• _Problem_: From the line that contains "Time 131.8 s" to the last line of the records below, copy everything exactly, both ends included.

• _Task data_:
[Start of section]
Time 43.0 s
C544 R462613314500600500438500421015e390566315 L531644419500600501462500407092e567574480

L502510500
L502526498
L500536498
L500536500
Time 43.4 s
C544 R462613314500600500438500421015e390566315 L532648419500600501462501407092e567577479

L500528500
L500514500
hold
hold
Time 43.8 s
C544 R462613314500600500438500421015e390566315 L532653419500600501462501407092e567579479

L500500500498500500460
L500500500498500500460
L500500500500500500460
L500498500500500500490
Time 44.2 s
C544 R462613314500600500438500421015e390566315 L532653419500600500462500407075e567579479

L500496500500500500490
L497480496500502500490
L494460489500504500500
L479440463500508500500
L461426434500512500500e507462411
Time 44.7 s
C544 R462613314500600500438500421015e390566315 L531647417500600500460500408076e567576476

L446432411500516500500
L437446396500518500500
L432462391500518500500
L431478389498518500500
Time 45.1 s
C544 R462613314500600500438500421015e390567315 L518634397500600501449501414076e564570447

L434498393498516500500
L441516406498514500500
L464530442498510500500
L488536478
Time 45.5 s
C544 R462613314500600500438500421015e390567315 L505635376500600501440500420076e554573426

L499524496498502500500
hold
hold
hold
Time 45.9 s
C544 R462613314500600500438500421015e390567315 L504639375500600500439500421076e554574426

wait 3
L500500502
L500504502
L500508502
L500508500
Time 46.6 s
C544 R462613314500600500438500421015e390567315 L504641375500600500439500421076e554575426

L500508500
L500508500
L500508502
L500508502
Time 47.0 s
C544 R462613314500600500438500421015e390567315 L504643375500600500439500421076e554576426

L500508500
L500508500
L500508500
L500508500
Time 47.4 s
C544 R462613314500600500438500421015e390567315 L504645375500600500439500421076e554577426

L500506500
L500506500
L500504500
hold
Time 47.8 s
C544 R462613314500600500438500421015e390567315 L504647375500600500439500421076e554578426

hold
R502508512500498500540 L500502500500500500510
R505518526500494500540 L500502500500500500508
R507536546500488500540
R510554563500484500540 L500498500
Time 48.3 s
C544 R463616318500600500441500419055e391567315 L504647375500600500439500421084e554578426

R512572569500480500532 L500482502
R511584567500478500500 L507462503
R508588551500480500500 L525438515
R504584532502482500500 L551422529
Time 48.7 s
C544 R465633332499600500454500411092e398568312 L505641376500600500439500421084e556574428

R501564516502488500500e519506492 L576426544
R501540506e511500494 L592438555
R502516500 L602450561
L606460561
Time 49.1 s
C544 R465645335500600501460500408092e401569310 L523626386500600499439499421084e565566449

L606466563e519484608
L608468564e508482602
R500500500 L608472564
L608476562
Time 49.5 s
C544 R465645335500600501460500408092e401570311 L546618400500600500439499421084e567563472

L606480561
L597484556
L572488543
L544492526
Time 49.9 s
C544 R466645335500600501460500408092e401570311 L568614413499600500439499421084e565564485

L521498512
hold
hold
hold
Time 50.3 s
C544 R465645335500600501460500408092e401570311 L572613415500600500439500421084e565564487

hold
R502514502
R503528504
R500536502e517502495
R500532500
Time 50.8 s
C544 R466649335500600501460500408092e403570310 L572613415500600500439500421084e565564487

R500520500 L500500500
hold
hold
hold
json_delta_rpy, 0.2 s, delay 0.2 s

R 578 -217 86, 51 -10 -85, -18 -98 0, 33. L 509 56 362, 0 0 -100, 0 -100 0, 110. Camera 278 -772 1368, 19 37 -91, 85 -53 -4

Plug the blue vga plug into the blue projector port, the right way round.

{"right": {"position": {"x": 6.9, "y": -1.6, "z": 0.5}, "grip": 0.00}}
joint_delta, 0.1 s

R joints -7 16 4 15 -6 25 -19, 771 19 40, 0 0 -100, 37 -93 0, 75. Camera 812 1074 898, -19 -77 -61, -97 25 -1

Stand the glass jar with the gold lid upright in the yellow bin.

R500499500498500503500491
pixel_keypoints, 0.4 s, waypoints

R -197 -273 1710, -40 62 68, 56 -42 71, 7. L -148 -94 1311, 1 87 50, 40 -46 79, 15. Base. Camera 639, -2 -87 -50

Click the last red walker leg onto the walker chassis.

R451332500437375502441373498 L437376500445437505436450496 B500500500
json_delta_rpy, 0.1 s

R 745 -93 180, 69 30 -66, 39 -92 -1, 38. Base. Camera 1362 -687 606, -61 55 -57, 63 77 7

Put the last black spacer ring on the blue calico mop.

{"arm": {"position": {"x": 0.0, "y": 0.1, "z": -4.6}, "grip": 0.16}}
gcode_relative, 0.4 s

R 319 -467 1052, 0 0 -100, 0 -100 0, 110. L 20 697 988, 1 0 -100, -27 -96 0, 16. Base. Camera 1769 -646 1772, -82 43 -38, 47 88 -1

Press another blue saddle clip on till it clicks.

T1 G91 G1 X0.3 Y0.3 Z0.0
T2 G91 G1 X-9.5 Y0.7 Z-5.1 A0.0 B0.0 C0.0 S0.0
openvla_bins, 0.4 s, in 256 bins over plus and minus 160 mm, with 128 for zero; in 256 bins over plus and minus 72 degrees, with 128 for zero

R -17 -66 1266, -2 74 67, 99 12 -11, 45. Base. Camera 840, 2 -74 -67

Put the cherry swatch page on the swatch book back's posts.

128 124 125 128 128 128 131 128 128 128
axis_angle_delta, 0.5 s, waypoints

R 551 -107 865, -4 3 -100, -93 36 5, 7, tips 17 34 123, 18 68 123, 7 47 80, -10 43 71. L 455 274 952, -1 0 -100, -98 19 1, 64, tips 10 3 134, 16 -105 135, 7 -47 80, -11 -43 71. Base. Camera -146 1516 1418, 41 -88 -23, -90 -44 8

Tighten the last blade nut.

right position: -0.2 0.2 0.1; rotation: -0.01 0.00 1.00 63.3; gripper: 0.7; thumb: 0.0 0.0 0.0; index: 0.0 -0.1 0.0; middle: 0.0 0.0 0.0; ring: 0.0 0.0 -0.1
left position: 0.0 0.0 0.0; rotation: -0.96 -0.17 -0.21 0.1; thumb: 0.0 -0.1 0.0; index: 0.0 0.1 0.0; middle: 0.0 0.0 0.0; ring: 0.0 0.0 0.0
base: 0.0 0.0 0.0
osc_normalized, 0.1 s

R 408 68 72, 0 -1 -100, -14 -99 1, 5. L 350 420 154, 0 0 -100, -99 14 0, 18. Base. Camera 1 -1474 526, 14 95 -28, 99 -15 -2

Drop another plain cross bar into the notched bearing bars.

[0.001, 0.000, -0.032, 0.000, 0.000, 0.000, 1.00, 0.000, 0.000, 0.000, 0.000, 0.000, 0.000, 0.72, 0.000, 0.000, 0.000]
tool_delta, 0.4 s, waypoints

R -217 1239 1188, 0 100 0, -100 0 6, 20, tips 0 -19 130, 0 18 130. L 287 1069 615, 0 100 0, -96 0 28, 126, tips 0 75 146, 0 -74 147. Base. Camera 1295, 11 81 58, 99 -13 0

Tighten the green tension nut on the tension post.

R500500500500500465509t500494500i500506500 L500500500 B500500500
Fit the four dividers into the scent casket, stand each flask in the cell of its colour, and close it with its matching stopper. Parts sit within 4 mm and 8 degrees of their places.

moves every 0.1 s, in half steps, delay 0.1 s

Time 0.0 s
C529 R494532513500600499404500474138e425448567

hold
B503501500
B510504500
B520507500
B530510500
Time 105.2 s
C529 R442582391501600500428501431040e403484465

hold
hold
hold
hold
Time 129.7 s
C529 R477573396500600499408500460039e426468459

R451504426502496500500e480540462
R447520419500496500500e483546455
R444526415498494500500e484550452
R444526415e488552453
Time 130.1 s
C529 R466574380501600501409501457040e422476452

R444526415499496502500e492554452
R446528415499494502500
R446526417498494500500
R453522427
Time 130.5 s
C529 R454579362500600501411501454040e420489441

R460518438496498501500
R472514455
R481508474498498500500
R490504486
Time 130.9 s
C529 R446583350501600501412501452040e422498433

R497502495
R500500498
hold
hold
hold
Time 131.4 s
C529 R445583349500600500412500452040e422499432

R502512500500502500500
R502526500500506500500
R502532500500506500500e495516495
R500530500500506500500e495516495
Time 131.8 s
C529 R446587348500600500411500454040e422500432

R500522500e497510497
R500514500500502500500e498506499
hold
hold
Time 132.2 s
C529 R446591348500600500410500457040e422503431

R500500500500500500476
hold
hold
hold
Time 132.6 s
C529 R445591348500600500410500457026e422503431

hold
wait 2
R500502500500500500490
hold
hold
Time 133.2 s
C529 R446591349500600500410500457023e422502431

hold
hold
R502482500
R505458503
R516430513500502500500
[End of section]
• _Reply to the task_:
Time 131.8 s
C529 R446587348500600500411500454040e422500432

R500522500e497510497
R500514500500502500500e498506499
hold
hold
Time 132.2 s
C529 R446591348500600500410500457040e422503431

R500500500500500500476
hold
hold
hold
Time 132.6 s
C529 R445591348500600500410500457026e422503431

hold
wait 2
R500502500500500500490
hold
hold
Time 133.2 s
C529 R446591349500600500410500457023e422502431

hold
hold
R502482500
R505458503
R516430513500502500500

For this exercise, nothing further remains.